Если бы оно довело меня до дортуара, я бы не возражала. Но ноги понесли меня к левой части живой изгороди – туда, где была дыра, о которой сказал Саксофон.

Дыра была узкой. Я оборвала с нее виноградные усики и выглянула наружу. Наверное, так из своего рая выглядывали когда-то Адам и Ева, еще не зная, что возврата не будет.

А я это знала наверняка.

Как знала и то, что потом, когда достаточно обожгу свой любопытный нос незнакомым воздухом, поднимусь на самую высокую башню и…

– Давай руку! – услышала я голос по ту сторону живой изгороди.

Мне нужно было бежать назад. Но я не побежала. И руку не дала.

Вылезла сама, приходя в ужас от того вида, который имела: в халате, в больничных тапках.

Людоед сидел на траве. Рядом стоял его железный конь – огромный мотоцикл, которого я испугалась больше, чем его самого.

– Долго же пришлось ждать… – сказал людоед.

Я присела рядом и уставилась в землю, охваченная дрожью. Зубы мои стучали, челюсти свело, слова пропали.

Он сделал какое-то движение, и на мои плечи легла тяжелая кожаная куртка.

– Ты дрожишь, – сказал он. – Не бойся, я тебя не съем и не изнасилую. Как тебя зовут?

– П… а… т – еле выговорила я.

– Что?

– Пат…

– Ты шутишь? Пат? Ты сказала – Пат?

Я кивнула, кутаясь в кожу.

– Ну, пусть будет Пат, – усмехнулся он. – У меня тоже имечко еще то… Но друзья зовут меня Ланц. Так короче.
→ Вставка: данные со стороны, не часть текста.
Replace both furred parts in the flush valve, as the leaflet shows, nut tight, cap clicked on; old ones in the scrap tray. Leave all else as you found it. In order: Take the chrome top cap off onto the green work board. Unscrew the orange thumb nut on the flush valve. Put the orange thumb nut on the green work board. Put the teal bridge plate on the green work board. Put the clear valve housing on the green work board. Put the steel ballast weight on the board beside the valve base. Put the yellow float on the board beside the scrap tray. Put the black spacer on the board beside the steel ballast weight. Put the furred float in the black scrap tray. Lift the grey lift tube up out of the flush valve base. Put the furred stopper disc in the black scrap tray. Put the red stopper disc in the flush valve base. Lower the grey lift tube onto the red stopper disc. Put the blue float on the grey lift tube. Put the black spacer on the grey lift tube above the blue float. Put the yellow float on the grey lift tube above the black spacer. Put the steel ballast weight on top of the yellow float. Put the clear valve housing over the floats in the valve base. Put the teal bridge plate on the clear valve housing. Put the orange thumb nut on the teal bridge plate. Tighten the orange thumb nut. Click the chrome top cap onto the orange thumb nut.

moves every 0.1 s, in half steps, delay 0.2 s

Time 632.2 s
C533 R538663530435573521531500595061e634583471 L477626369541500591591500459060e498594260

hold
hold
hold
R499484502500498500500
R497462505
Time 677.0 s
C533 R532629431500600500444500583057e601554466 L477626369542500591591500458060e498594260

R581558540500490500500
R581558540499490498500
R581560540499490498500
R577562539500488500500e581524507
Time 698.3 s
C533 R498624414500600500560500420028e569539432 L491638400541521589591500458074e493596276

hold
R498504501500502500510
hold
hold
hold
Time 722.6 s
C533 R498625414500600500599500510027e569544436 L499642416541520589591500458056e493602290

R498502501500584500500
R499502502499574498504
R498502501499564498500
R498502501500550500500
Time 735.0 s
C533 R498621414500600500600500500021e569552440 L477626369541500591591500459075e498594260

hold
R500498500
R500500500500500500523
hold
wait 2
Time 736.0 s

Значит, ты – Пат, я – Ланц.

Он произнес это трижды, показывая пальцем на меня, потом на себя: «Ты – Пат, я – Ланц!» – и рассмеялся:

– Так Робинзон Крузо знакомился с Пятницей!

Робинзона Крузо я знала, эта книга была в нашей библиотеке в полном объеме, без единого изъятия, ведь в ней шла речь о борьбе за жизнь.

– Ну, что будем делать, Пат? – спросил он.

Я сидела как истукан. Откуда мне знать, что он собирается делать?

– Покатаемся? – снова задал он вопрос, показывая глазами на свою двухколесную машину.

Это был не «мерседес», не кабриолет, не золотая коляска в форме лебедя.

На мне не было свадебного платья и венка из флердоранжа. То есть всего того, в чем выезжают девушки за пределы этих ворот.